Cães drogados e abandonados em Loures

"Há duas semanas foram encontrados cães mortos por envenenamento no concelho, mas não se sabe a que se deveu, nem se está associado a isto," recordou Ana Sousa, presidente da associação "Chão dos Bichos", que denunciou esta situação.

Dezassete cães foram drogados e largados em descampados no concelho de Loures, no distrito de Lisboa, disse esta segunda-feira a presidente da associação de defesa dos animais "Chão dos Bichos", Ana Sousa.

Segundo a responsável, que recebeu os animais na associação e lhes prestou cuidados, os cães foram largados no Bairro de Santo António, na freguesia de Camarate, Unhos e Apelação, e na Quinta do Mocho, na freguesia de Sacavém e Prior Velho.

A presidente da associação, Ana Sousa, explicou que em causa estão "cães de uma matilha do bairro de São Francisco", que "apareceram a cambalear numa noite de quinta para sexta-feira".

Uns deles foram largados "no Bairro de Santo António, onde foram encontrados nove cães [oito machos e uma fêmea] e foi enviada uma voluntária", indicou.
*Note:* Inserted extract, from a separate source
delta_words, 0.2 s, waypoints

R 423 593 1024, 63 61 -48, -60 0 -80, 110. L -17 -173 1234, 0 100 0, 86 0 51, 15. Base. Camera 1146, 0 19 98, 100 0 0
Os restantes oito cães foram largados na Quinta do Mocho.

A presidente recordou que "há duas semanas foram encontrados cães mortos por envenenamento no concelho, mas não se sabe a que se deveu, nem se está associado a isto".

"Neste caso, em que não se registou nenhum óbito, achamos que os cães foram drogados para algum propósito, mas que não correu como era previsto e então foram 'largados'", acrescentou.
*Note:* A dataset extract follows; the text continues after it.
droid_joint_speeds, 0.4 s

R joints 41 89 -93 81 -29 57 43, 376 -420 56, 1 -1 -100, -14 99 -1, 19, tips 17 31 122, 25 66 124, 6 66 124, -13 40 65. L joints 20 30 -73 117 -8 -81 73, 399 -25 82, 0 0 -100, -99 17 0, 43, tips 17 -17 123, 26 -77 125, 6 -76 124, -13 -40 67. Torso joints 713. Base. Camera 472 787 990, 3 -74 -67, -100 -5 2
"Infelizmente a crueldade humana não pára de nos surpreender," lamentou a Associação "Chão dos Bichos" nas redes sociais.

Dada a distância existente entre os locais de abandono e o local onde está localizada a matilha, Ana Sousa acredita que "a ideia do cuidador não seria abandonar os cães para que eles não voltassem, caso contrário eles não seriam largados nestes locais".

Os animais receberam os respetivos cuidados por parte da associação, mas, tendo em conta a situação "muito frágil" em que o "Chão dos Bichos" se encontra, teve de os entregar ao seu cuidador, não podendo abrigá-los.

A situação foi reportada pela associação ao Departamento de Proteção da Defesa Animal da PSP de Lisboa, mas "não houve investigação porque, segundo eles, não haviam evidências suficientes para isso", salientou.

A Câmara Municipal de Loures também foi contactada pela associação e a informação recebida foi de que nada podiam fazer porque o canil municipal se encontra sobrelotado, indicou a presidente.

Apesar das tentativas por parte da associação em mostrar a gravidade da situação através de vídeos e fotografias, a câmara, que possui uma veterinária municipal, apenas explicou que se "deveria levar um cão para exames e testes na Universidade Lusófona", mas nessa altura "os cães já estavam acordados", acrescentou.

A Câmara de Loures disse que esta situação "foi resultado de uma ação ilegal de abandono, em que a técnica utilizada foi a sedação dos animais" e, "por configurar um crime punível, será reportada às autoridades".

Segundo o município, o Centro de Recolha Oficial (CRO) está de facto lotado, mas estão já "em fase de conclusão os procedimentos para a empreitada de alargamento das atuais instalações no que respeita ao alojamento de canídeos, que permitirá um aumento da capacidade atual em 50%, mas também a criação da valência de gatil, até hoje inexistente".

Além destes investimentos, com implementação no primeiro semestre deste ano, está contemplado no Orçamento para 2019 a verba necessária para o desenvolvimento de um novo CRO no município de Loures.

O dirigente nacional do Bloco de Esquerda e candidato à Câmara Municipal de Loures nas últimas eleições autárquicas, Fabian Figueiredo, já pediu esclarecimentos à câmara, afirmando ser "lamentável a incapacidade política com que os assuntos relacionados com os animais são tratados no concelho de Loures". "Esta situação é mais uma prova dessa falta de competência", frisou.

"Há animais a serem assassinados no concelho, o executivo autárquico tem adiado sucessivamente a construção do novo CRO e falhou em encontrar uma solução para a associação Chão dos Bichos" nesta situação, indicou Fabian Figueiredo.